D’altra parte va detto che il rapporto tra valori e quantità risulterebbe più bilanciato se le cifre Fimi non sottostimassero pesantemente le vendite dei mix dodici pollici destinati agli aspiranti dj e al mercato dance: meno di mezzo milione di unità, secondo l’associazione di categoria, mentre stime attendibili di settore parlano addirittura di 3 milioni e mezzo di pezzi. Un’incongruenza riconosciuta dallo stesso direttore generale Fimi Enzo Mazza: «l’assoggettamento dei dati a certificazione è volontario» spiega, «e non possiamo obbligare nessuno a farlo. Per questo è possibile che alcune realtà indipendenti sfuggano alla rilevazione».
Preso atto di queste distorsioni, ecco gli altri elementi principali che emergono dai dati Fimi:
- Le buone performance di vendita degli artisti italiani (sono tutti made in Italy i dieci album più venduti del ‘99) non bastano a ribaltare il rapporto di forza con il prodotto internazionale, anche se il divario in termini di quote di mercato diminuisce sensibilmente (48 % a 47 %, mentre la classica si riduce a uno striminzito 5 %).

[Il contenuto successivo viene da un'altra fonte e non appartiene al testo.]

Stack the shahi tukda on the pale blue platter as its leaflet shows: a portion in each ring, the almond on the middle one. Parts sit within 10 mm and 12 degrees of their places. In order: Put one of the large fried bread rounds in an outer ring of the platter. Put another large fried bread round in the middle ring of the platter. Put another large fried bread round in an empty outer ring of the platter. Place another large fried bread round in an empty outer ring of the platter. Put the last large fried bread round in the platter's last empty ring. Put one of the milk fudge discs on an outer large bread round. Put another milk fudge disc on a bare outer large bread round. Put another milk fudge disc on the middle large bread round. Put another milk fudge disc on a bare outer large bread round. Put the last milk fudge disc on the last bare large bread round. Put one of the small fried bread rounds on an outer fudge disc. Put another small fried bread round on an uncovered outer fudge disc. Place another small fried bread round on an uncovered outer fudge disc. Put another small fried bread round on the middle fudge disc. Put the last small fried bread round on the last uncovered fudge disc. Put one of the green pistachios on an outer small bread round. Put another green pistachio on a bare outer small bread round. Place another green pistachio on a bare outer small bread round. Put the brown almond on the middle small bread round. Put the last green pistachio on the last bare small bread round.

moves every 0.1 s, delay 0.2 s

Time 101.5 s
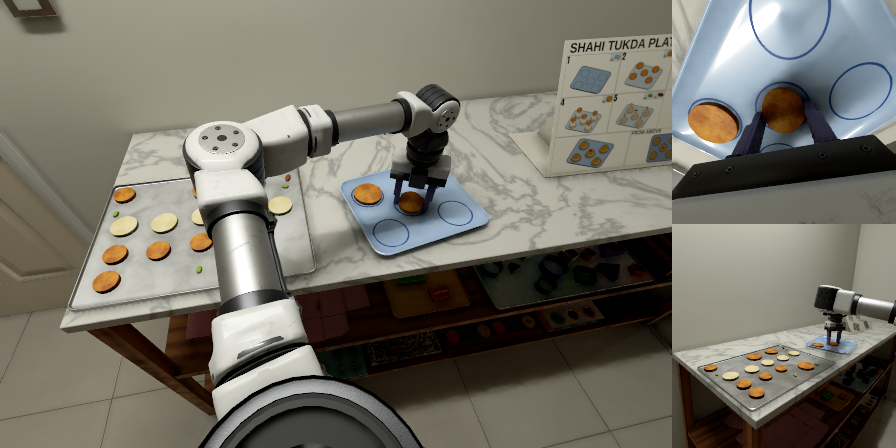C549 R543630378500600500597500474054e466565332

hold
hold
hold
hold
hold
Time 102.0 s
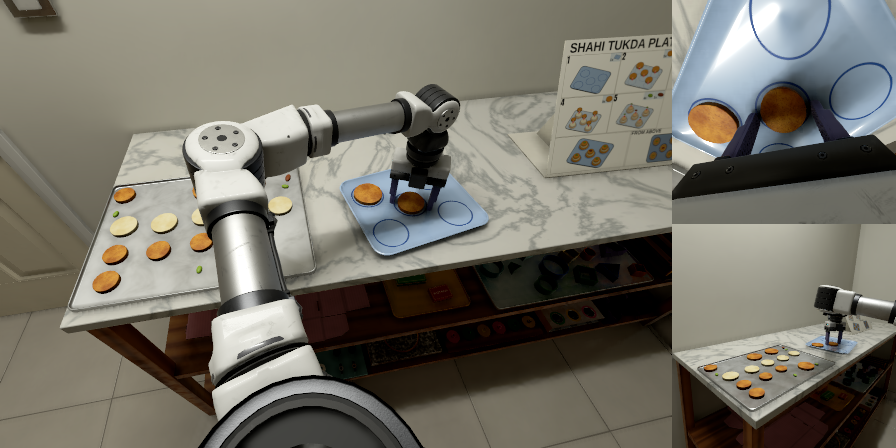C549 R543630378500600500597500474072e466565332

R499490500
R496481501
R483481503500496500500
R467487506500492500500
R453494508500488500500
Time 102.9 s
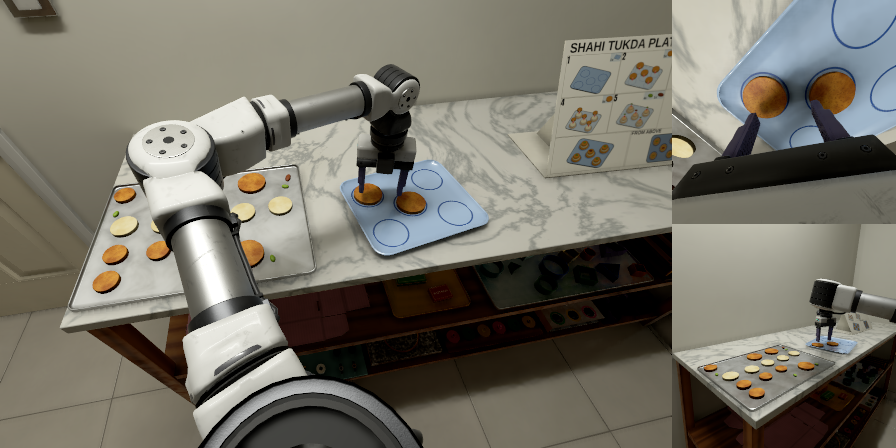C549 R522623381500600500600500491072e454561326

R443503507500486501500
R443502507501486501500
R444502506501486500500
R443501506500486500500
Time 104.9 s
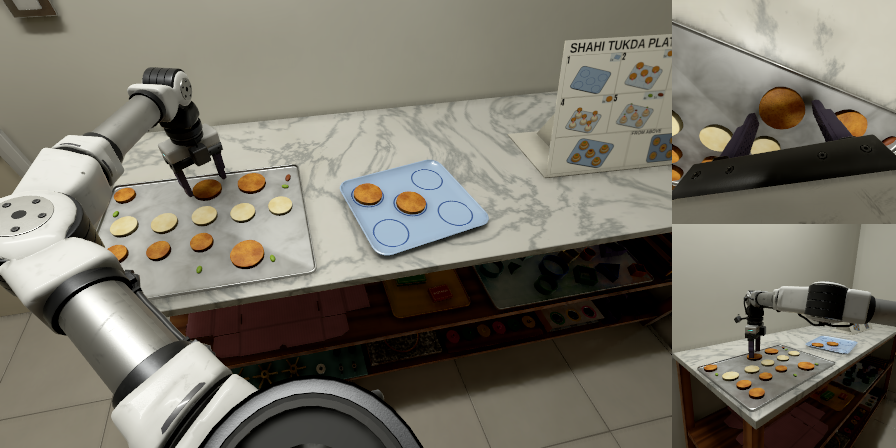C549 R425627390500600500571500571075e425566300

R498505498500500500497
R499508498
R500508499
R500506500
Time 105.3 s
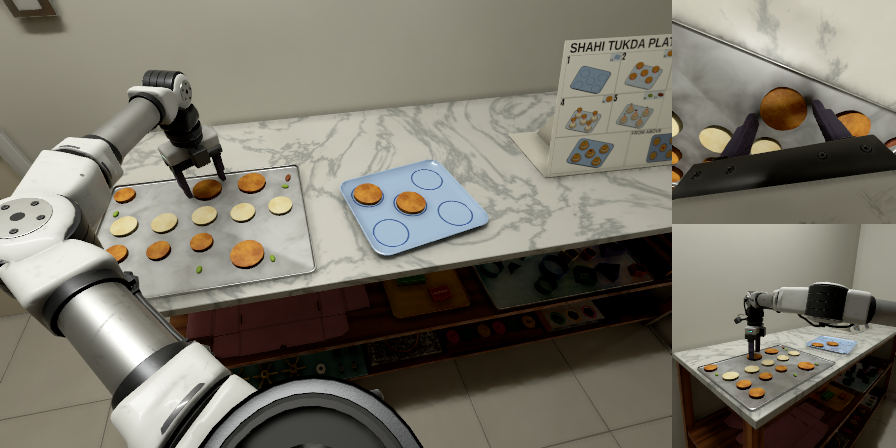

- Sembra ormai un ricordo il boom delle vendite in edicola, che avevano fatto dell'italia un caso unico a livello mondiale nei primi anni ‘90: oggi (dati ‘99) sono poco più di 2 milioni i pezzi venduti attraverso questo canale, un quinto rispetto a solo pochi anni fa e il 39 % in meno del 98.
- Escono inesorabilmente di scena supporti come i video musicali, tecnologicamente obsoleti (371 mila pezzi), e i cd-rom musicali (11 mila pezzi), messi fuori gioco dalle opzioni musicali online.
- I negozi specializzati perdono altro terreno rispetto ai super/ipermercati, più aggressivi sul fronte dei prezzi: i primi rappresentavano il 64 % delle vendite nel 97, e valgono oggi il 57 %, mentre la grande distribuzione cresce dal 18 al 28 % (il resto delle vendite è frammentato tra punti vendita non specializzati, bancarelle, autogrill, mail order e altri canali).
Infine, come le classifiche di questi tempi (Celentano, Santana, Guccini, Fossati, Tom Jones) lasciano supporre, sono oggi soprattutto i giovani adulti e i quarantenni a indirizzare i consumi musicali: secondo dati elaborati dalla Nielsen, il 28 % dei consumatori italiani si concentra oggi nella fascia 25-34 anni, mentre sono il 26 % gli acquirenti di dischi compresi tra i 18 e i 24 anni e il 21 % i 35-44enni. Resteranno lo zoccolo duro dell'industria discografica anche nel prossimo futuro?